Problems

A navigator wishes to determine the position \(D\) of his ship; he observes three landmarks \(A\), \(B\), \(C\) at his eye level, and measures the angles \(ADB\) and \(BDC\); he then reads off the distances \(AB\) and \(BC\) and the angle \(ABC\) from the chart. Obtain a formula that will enable him in general to calculate the angle \(DAB\) and hence to determine his position. Explain why the method breaks down when \(ABCD\) is a cyclic quadrilateral.

Obtain the general solutions of the trigonometrical equations:

1. [(i)] \(\sin^{-1}(2x) - \sin^{-1}(\sqrt{3}x) = \sin^{-1} x\);
2. [(ii)] \(\sin(\pi \cos x) = \cos(\pi \sin x)\).

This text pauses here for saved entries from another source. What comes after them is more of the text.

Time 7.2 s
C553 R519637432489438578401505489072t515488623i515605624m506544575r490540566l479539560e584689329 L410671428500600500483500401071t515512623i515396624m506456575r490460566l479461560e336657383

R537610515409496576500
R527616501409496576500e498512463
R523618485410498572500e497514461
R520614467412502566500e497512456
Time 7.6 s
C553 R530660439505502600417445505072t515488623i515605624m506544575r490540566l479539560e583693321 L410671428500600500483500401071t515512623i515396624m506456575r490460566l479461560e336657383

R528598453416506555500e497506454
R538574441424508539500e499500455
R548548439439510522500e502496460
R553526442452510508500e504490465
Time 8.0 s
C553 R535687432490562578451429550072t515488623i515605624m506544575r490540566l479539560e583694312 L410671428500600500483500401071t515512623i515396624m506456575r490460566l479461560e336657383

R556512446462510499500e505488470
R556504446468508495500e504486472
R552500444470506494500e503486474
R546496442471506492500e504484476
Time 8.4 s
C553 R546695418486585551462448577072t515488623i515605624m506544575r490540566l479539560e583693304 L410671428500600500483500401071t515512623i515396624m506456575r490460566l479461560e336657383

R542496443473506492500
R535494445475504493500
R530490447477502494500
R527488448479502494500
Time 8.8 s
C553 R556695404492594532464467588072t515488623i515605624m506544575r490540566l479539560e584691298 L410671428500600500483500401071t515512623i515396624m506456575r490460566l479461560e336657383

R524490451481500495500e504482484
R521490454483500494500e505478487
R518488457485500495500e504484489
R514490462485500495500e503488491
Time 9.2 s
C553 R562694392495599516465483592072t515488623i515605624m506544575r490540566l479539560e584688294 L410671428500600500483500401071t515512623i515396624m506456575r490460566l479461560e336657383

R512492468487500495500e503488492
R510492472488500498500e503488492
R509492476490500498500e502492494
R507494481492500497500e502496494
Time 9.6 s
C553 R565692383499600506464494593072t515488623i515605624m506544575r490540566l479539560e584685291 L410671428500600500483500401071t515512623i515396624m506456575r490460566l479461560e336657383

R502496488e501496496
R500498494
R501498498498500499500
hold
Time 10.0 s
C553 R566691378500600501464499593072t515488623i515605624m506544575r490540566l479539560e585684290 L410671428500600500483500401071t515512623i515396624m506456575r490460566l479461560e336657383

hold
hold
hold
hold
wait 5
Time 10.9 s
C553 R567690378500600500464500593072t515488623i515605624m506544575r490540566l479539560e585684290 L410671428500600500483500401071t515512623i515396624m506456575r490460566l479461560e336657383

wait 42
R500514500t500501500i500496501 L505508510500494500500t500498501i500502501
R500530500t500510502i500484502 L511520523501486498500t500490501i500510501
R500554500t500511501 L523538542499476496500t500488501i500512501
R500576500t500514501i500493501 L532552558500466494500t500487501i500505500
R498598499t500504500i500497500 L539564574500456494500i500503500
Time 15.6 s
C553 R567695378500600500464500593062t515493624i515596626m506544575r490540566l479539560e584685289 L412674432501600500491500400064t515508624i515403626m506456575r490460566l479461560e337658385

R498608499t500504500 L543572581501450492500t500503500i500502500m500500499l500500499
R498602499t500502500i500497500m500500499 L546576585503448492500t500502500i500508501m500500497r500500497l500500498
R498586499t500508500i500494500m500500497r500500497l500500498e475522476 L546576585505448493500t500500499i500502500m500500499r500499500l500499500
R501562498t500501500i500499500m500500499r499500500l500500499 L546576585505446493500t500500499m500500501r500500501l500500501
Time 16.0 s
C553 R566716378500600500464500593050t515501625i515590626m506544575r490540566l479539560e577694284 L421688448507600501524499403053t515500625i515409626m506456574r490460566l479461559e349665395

Suppose that the functions \(f(x)\) and \(g(x)\) can each be differentiated \(n\) times. Prove that one can write \[\frac{d^n}{dx^n}\{g[f(x)]\} = g'[f(x)]u_1(x) + g''[f(x)]u_2(x) + \cdots + g^{(n)}[f(x)]u_n(x),\] where the functions \(u_k(x)\) depend on \(f(x)\), and on \(n\), but not on \(g(x)\). Show that \(u_k(x)\) is the coefficient of \(s^k\) in the expansion of \[e^{-sf(x)} \frac{d^n}{dx^n} [e^{sf(x)}]\] as a power series in \(s\). Hence, or otherwise, prove that \[u_k(x) = \frac{1}{k!} \sum_{r=0}^k (-1)^{k-r} \binom{k}{r} [f'(x)]^{k-r} \frac{d^n}{dx^n} [f(x)]^r,\] where \(\binom{k}{r}\) denotes the coefficient of \(t^r\) in the binomial expansion of \((1+t)^k\).

Let \(a\) and \(c\) be given real numbers such that \(0 < a < c\); find the least value of \(x\) for which \[a \sec \theta + x \cos \sec \theta \geq c\] for all \(\theta\) between \(0\) and \(\frac{1}{2}\pi\).

Find \[\int \frac{dx}{x^4 + x^3}; \quad \int \frac{dx}{3 \sin x + \sin^2 x}.\] Evaluate \[\int_0^{2a} \frac{x dx}{\sqrt{(2ax - x^2)}}.\]

1. [(i)] Prove that \[\int_0^a f(x) dx = \int_0^a f(a-x) dx.\] Hence, or otherwise, evaluate the integral \[\int_0^\pi \frac{x \sin x}{1 + \cos^2 x} dx.\]
2. [(ii)] Prove that \[\frac{1}{2} < \int_0^1 \frac{dx}{\sqrt{(4-x^2+x^3)}} < \frac{\pi}{6}.\]

Solve the following equations:

1. [(i)] \(x^2(y^2 - 1) + xy + 1 = 0\),\\ \(y^2 + yz + z^2 = 3\),\\ \(x^2(z^2 - 1) + xz + 1 = 0\).
2. [(ii)] \(\sin 3x = \cos 4x\).

1. [(i)] If all the roots of the equation \(x^3 + px^2 + qx + r^3 = 0\) are positive, show that \(p \leq 3r\) and \(q \geq 3r^2\).
2. [(ii)] The numbers \(a\), \(b\), \(c\) are positive, and $$d = (b + c - a)(c + a - b)(a + b - c).$$ By considering \(d^2\), or otherwise, show that \(d \leq abc\).

If \((1 + x)^n = a_0 + a_1 x + \ldots + a_n x^n\), find

1. [(i)] \(\sum_{r=0}^{r=n} \frac{(-1)^r a_r}{r + 1}\),
2. [(ii)] \(\sum_{r=0}^{r=n-k} a_r a_{r+k}\).

If further, \(n\) is of the form \(4m + 2\), find $$a_1 - a_3 + a_5 - \ldots + a_{n-1}.$$

If $$f(a, b) = \sum_{n=1}^{\infty} \frac{1}{n^2 + an + b},$$ show that $$f(a + \beta, a\beta) = \frac{1}{\beta - a} \left( \frac{1}{a + 1} + \frac{1}{a + 2} + \ldots + \frac{1}{\beta} \right)$$ whenever \(\beta - a\) is a positive integer and \(a\) is not a negative integer. Evaluate \(f(-\frac{1}{2}, 0)\).